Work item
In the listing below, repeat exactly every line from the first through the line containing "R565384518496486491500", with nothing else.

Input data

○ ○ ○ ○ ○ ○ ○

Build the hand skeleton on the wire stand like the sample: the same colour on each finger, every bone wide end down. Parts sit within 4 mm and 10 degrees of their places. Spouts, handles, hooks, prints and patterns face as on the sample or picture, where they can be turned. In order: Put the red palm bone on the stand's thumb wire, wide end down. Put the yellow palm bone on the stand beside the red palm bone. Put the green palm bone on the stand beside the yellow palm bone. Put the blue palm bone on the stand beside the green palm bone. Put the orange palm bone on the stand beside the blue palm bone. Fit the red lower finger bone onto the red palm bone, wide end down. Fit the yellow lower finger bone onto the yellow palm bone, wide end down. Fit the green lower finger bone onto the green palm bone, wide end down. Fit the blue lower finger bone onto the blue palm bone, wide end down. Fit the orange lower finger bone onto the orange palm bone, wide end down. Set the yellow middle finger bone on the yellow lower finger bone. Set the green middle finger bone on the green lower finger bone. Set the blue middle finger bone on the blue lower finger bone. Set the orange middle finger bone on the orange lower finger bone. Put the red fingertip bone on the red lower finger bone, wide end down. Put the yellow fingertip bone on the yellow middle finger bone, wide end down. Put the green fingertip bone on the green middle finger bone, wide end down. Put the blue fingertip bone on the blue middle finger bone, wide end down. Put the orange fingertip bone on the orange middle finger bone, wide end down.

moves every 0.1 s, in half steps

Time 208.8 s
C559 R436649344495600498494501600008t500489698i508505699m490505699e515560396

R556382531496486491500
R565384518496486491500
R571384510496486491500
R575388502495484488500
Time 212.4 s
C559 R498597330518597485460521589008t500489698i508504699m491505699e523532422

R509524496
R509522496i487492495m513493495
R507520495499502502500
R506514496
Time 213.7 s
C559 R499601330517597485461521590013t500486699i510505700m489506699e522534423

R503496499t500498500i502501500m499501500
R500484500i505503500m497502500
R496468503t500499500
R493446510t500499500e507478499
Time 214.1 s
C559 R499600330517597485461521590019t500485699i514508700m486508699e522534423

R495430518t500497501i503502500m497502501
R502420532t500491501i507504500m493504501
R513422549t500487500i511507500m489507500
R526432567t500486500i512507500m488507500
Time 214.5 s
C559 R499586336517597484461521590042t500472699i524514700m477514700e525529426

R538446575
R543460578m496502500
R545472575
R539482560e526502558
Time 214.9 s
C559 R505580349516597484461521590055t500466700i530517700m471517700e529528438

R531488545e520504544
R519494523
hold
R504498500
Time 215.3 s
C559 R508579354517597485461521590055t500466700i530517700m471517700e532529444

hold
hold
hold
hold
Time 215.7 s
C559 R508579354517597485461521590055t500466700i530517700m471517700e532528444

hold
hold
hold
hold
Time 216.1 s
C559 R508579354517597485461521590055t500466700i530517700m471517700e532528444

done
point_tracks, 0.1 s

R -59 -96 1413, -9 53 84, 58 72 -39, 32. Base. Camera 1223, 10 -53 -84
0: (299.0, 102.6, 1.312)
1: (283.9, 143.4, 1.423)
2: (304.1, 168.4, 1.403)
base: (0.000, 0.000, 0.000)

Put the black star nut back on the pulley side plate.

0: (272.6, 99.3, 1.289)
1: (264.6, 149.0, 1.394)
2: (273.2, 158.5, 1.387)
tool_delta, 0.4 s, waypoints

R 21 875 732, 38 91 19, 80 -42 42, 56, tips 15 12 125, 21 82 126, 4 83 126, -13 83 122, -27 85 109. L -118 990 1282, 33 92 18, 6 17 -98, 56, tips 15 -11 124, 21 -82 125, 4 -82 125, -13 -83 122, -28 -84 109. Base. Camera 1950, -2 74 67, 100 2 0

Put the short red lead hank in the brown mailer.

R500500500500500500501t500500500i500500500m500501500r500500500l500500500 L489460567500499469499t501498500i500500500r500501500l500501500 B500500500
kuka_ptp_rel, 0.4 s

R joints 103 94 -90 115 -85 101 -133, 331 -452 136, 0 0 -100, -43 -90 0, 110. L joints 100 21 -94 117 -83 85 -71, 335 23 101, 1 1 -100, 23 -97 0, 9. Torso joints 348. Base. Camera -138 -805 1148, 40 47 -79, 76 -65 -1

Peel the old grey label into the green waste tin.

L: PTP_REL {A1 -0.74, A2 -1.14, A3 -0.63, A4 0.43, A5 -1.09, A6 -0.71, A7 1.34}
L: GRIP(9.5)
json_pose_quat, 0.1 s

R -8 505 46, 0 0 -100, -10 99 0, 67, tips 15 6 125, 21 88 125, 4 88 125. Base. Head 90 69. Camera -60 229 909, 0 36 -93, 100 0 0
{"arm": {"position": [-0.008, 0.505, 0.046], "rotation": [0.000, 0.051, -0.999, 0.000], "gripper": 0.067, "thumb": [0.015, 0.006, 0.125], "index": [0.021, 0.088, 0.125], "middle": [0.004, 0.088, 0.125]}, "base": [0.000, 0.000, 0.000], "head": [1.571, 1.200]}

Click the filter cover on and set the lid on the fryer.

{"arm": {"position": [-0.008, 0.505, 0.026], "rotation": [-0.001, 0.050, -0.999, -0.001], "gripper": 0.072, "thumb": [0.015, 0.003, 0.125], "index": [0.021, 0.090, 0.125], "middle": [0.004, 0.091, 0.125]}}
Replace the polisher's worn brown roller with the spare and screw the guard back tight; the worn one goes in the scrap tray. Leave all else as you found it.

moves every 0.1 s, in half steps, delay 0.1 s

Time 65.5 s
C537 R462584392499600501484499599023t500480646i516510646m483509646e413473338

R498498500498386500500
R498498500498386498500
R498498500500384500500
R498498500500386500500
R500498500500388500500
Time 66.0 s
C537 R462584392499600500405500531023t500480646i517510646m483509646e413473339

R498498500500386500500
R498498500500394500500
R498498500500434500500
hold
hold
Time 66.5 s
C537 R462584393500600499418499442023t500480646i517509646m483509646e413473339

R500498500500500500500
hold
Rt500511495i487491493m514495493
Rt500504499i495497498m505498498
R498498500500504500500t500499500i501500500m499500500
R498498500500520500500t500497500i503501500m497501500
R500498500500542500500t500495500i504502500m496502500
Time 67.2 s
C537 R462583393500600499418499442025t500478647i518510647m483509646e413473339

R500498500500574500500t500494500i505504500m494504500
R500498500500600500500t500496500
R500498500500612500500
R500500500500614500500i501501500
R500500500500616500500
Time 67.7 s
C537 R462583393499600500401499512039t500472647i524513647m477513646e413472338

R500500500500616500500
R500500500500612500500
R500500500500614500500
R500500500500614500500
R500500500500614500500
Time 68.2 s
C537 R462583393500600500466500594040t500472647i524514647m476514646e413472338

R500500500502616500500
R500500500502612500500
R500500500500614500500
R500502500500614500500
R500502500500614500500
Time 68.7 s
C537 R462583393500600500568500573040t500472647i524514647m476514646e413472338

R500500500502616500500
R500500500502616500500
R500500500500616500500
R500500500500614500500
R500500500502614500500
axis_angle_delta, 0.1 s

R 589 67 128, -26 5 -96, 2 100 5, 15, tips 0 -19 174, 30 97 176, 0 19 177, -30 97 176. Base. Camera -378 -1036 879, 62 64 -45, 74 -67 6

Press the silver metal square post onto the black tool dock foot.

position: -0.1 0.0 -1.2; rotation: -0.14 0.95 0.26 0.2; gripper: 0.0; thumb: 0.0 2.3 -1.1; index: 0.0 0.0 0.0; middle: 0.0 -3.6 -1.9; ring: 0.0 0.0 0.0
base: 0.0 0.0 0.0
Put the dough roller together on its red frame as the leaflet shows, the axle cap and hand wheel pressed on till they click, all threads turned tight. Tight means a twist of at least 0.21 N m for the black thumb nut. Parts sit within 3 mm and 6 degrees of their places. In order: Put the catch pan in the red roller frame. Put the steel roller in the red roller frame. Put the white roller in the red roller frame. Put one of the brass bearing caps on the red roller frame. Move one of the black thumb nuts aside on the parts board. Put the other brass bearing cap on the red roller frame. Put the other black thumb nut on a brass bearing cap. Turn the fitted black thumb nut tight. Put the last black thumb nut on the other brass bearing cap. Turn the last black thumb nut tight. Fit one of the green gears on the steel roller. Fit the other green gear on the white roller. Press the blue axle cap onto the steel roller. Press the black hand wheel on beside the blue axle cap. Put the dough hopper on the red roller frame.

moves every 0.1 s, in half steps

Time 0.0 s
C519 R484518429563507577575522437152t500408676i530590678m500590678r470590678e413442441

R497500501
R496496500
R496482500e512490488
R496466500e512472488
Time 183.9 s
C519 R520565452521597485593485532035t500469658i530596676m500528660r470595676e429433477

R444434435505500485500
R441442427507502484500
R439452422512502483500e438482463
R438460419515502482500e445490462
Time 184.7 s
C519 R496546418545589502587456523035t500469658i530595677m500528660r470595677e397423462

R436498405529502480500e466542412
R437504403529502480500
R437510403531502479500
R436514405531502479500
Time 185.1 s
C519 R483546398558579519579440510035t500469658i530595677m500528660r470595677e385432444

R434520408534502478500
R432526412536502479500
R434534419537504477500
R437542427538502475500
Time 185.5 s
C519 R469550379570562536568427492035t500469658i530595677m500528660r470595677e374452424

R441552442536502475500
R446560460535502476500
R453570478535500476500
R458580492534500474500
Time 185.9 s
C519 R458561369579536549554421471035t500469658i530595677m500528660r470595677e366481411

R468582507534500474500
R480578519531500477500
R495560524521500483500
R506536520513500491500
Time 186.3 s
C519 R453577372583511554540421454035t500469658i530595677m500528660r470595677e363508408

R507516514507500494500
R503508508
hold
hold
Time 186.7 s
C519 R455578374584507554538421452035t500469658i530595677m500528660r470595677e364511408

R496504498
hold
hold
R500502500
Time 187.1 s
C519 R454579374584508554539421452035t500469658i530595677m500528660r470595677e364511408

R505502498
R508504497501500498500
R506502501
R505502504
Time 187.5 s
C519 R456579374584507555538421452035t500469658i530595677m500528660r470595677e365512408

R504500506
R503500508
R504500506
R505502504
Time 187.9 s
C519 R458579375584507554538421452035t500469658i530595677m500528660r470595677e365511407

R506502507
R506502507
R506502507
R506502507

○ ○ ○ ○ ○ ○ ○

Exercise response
Build the hand skeleton on the wire stand like the sample: the same colour on each finger, every bone wide end down. Parts sit within 4 mm and 10 degrees of their places. Spouts, handles, hooks, prints and patterns face as on the sample or picture, where they can be turned. In order: Put the red palm bone on the stand's thumb wire, wide end down. Put the yellow palm bone on the stand beside the red palm bone. Put the green palm bone on the stand beside the yellow palm bone. Put the blue palm bone on the stand beside the green palm bone. Put the orange palm bone on the stand beside the blue palm bone. Fit the red lower finger bone onto the red palm bone, wide end down. Fit the yellow lower finger bone onto the yellow palm bone, wide end down. Fit the green lower finger bone onto the green palm bone, wide end down. Fit the blue lower finger bone onto the blue palm bone, wide end down. Fit the orange lower finger bone onto the orange palm bone, wide end down. Set the yellow middle finger bone on the yellow lower finger bone. Set the green middle finger bone on the green lower finger bone. Set the blue middle finger bone on the blue lower finger bone. Set the orange middle finger bone on the orange lower finger bone. Put the red fingertip bone on the red lower finger bone, wide end down. Put the yellow fingertip bone on the yellow middle finger bone, wide end down. Put the green fingertip bone on the green middle finger bone, wide end down. Put the blue fingertip bone on the blue middle finger bone, wide end down. Put the orange fingertip bone on the orange middle finger bone, wide end down.

moves every 0.1 s, in half steps

Time 208.8 s
C559 R436649344495600498494501600008t500489698i508505699m490505699e515560396

R556382531496486491500
R565384518496486491500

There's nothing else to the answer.